One thing you cannot conclude from a correlation coefficient is causality. In other words, the fact that two variables are highly correlated does not necessarily mean that one variable directly causes the other. Take the meditation and cigarette-smoking correlation. This negative correlation tells us that people in the study who diligently practiced meditation tended to smoke less than those who seldom meditated.
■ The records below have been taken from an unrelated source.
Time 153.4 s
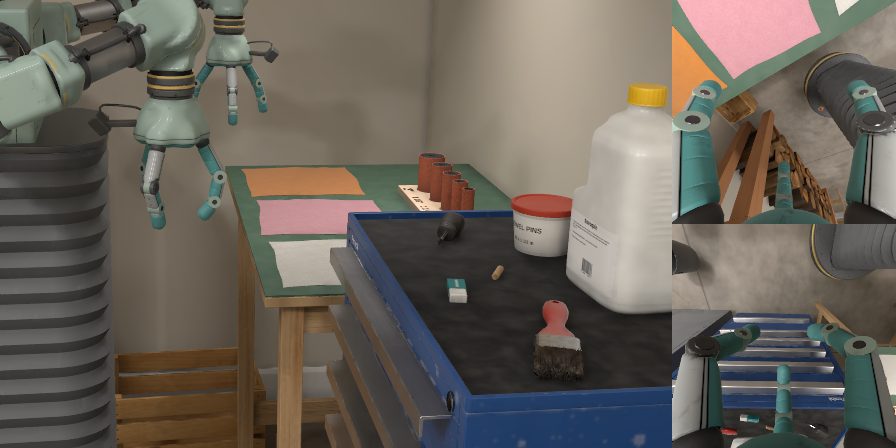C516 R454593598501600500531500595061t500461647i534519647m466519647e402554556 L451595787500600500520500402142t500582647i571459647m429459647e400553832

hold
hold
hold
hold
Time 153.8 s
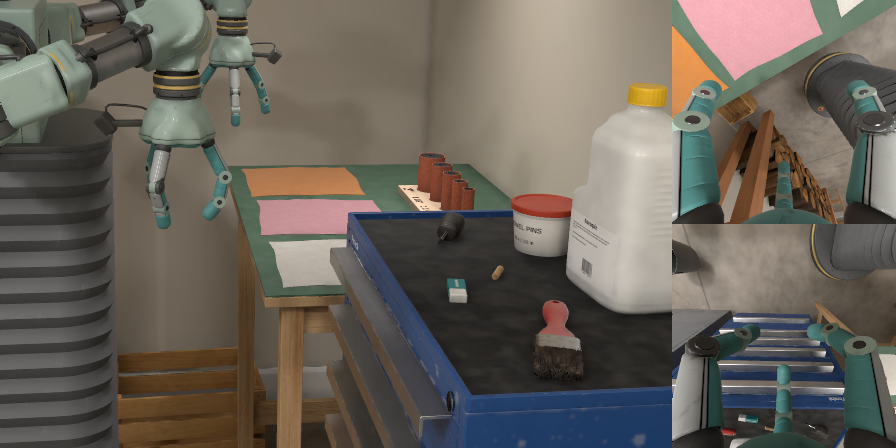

Regular meditation may have had a direct effect on the desire to smoke cigarettes, but it is also possible that one or more other variables affected both meditation and smoking. For example, perhaps participation in the study convinced some people that they needed to change their lifestyles completely. Both compliance with the meditation routine and a decreased level of cigarette smoking may have been “caused” by this change in lifestyle. As discussed in Chapter 1, the experimental method is the only method that can provide compelling scientific evidence of a cause-and-effect relationship between two or more variables. Can you think of a way to test the hypothesis that regularly practicing meditation causes a reduction in the desire to smoke cigarettes?